Introduction to the Motor Effect
After the successful discovery of the relationship between electric current and magnetic field, there comes its important application called the motor effect. The mechanism of producing a mechanical motion by the interaction of electrical energy and magnetism is seen in the motor effect.
It explains how electricity and magnetism act on each other and produce a motion. Simply, they produce a force on each other when placed in each other’s field. Thus, a conductor producing a magnetic field also experiences another magnetic force when kept inside the field of stronger magnets, which is the motor effect. In the same way as arranging in a proper way, it creates continuous rotation.
This theory is the working principle of most of the modern electrical machines like the Electric motors, fans, pumps, loudspeakers etc.

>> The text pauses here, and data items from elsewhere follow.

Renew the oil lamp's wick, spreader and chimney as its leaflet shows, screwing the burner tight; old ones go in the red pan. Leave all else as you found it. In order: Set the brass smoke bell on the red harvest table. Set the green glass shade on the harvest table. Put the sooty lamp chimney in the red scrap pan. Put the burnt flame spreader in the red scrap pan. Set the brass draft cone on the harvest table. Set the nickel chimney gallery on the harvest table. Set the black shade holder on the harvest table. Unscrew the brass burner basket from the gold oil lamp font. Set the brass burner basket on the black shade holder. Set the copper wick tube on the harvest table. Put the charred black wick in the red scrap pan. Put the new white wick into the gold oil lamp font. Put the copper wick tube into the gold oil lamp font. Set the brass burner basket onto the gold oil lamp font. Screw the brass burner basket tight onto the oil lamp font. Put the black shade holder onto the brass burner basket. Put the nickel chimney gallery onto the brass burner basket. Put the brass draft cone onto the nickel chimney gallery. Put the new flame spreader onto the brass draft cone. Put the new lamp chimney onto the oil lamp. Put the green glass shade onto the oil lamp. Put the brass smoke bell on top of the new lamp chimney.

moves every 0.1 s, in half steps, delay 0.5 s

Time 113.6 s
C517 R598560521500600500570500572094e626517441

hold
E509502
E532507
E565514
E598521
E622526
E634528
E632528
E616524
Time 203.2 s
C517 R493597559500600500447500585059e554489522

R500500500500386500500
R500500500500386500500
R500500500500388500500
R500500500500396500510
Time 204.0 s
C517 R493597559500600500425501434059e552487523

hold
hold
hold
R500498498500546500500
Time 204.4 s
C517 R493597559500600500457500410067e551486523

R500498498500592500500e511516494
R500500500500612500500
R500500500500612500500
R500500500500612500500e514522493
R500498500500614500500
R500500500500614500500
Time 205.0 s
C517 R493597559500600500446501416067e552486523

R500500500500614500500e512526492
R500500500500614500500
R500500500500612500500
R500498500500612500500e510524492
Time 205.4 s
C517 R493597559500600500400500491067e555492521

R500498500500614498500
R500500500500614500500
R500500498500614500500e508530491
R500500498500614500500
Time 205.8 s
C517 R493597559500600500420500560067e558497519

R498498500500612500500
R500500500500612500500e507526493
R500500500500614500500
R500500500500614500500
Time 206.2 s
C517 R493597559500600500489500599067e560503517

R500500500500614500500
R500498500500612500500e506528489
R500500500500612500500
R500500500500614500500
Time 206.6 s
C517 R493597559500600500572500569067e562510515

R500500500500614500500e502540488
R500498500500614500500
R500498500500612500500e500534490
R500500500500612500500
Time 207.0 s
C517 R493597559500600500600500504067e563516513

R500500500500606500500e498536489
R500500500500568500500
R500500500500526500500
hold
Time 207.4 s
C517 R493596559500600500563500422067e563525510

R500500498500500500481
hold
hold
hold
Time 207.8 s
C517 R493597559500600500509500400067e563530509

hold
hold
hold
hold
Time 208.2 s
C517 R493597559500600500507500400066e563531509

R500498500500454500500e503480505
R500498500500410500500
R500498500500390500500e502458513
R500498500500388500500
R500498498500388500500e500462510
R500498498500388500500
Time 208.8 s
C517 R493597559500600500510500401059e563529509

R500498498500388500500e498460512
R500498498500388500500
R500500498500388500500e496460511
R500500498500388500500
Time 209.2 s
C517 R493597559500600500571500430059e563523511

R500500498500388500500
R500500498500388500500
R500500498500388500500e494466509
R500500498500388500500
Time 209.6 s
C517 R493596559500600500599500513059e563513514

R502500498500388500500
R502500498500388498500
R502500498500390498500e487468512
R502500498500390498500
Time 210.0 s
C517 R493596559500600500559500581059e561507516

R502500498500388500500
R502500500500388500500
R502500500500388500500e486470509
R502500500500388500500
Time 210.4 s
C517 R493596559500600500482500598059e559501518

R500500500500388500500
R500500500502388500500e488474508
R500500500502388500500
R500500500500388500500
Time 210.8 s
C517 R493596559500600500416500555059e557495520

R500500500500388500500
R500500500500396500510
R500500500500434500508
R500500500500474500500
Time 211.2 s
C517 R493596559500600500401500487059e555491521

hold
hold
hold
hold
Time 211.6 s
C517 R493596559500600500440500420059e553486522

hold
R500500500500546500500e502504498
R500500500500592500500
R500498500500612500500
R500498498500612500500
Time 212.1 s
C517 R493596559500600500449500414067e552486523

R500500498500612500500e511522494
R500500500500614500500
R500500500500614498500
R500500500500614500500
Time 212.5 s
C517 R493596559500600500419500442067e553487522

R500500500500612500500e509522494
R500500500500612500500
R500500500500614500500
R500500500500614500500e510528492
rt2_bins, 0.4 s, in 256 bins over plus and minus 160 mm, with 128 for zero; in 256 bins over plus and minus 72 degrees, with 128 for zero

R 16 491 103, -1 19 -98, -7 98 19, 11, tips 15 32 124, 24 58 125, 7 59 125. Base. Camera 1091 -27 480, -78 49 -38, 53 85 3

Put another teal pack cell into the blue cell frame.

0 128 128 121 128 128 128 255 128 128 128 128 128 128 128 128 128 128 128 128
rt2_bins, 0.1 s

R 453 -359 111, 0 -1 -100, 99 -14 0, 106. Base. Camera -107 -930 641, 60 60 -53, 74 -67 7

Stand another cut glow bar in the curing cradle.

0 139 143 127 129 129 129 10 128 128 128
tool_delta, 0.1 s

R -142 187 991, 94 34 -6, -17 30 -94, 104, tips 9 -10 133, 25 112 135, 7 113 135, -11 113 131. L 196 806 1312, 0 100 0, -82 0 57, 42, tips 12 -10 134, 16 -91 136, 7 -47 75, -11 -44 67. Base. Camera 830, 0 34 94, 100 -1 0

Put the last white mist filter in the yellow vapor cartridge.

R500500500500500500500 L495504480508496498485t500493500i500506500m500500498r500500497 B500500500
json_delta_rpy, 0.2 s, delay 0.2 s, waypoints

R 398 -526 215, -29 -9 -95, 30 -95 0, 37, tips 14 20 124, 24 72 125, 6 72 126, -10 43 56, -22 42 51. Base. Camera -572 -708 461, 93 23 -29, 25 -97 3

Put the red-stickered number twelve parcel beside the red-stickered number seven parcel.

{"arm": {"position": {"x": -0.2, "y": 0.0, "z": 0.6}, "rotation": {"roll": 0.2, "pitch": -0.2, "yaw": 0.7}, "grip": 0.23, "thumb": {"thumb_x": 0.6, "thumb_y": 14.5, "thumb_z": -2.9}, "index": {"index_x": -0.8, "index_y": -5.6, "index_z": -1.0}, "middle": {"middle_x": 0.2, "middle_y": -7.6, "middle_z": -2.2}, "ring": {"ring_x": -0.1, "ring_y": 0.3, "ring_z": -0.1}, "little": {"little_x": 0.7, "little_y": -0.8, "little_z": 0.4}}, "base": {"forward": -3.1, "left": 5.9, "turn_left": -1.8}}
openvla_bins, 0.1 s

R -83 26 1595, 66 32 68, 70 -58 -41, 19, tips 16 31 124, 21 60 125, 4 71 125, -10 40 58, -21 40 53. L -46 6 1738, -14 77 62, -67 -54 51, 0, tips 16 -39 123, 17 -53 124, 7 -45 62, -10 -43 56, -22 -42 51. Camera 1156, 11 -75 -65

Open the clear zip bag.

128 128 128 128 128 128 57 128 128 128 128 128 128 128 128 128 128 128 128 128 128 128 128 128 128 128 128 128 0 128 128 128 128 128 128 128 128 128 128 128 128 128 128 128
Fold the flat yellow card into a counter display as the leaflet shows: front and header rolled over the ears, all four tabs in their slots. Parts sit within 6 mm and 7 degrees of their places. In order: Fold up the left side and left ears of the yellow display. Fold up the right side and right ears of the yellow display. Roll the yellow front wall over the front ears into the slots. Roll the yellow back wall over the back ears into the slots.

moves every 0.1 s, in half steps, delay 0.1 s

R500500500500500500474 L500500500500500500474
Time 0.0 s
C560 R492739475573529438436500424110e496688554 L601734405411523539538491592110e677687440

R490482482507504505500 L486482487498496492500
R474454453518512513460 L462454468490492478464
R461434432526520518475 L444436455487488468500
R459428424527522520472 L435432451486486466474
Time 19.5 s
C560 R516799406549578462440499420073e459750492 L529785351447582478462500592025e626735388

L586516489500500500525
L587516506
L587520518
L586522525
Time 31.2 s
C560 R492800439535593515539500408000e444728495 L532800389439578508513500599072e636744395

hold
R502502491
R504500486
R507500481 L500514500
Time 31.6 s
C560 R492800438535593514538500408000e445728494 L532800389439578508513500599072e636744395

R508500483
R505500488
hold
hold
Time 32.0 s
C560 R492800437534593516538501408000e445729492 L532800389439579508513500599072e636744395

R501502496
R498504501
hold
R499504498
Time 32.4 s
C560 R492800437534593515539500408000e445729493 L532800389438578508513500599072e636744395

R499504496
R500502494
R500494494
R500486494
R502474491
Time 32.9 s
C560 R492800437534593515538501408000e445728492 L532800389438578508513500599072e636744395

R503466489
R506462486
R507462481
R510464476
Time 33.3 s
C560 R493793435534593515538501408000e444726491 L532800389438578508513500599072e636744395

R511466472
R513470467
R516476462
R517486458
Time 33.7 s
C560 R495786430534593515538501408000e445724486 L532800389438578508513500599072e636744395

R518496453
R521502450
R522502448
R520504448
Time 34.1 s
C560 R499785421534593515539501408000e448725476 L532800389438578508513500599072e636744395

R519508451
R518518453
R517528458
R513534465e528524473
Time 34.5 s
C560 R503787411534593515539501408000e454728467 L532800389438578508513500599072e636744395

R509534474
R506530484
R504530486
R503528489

Historical Background and Discovery
Before the discovery of magnetic fields, every electrical device was simply based on the electrostatic force. On the discovery of magnetic fields in 1820 by Orsted, various significant discoveries were made for example, Biot-Savart law, Ampere’s law etc. The combined effect of electricity and magnetism was also studied by Michale Faraday, called the Faraday law. Thus, the force acted by current and the magnetic field on each other was also studied by Ampere. After Ampere’s work, Faraday in 1821 successfully demonstrated the motor effect.
On September 3, 1821, Michael Faraday delivered the first demonstration of the effect using a rotational motion in the Royal Institution’s basement. Faraday brought a free-hanging and submerged it in a pool of mercury and attached a permanent magnet (PM) to the pool. When a current passed through the wire, it rotated around the magnet. This clearly showed that the current created a strong, circular magnetic field around the wire. This work of Faraday was later published in the Quarterly Journal of Science.
The result set the way for the invention of practical AC and DC motors. Gradually, scientists and engineers were able to create machines for converting electricity into motion.
Basic Principle of Motor Effect
The motor effect is defined as the effect of force produced due to a magnetic field on a current-carrying conductor placed inside it. The moving charges interact with the field and produce a magnetic force. This is the basic principle of the motor effect.
As explained by Orsted, the current carrying conductor already has its own magnetic field around it, in its opposite direction. This field around the conductor again comes in contact with the external magnetic field, when the conductor is placed inside the field of a permanent magnet. These fields produce force on the conductor. The direction of the force depends on both the direction of the current and the orientation of the magnetic field. The forces repeatedly act on the conductor and produce a continuous rotational motion on the motors. Thus, this has become a core working mechanism for several electric systems.
Force on a Conductor inside a Magnetic Field
When a wire carrying a current is placed in a magnetic field, the moving charges in the wire experience a force. This force is the Lorentz force. It acts perpendicular to both its velocity and the magnetic field.
For the whole wire, the total force depends on:
- The current (I) flowing through the wire.
- The length (L) of the conductor in the field.
- The magnetic field strength (B).
- The angle (θ) between the current and the magnetic field.
Hence, this force is expressed as, F = BILsinθ [Equation 1].
It is clear from the equation that the force will be maximum if the conductor is perpendicular to the field i.e. θ = 90° and is zero when θ = 0 (conductor parallel to the field).
Thus, conductors in motors experience a torque and the wires move when placed inside a magnet.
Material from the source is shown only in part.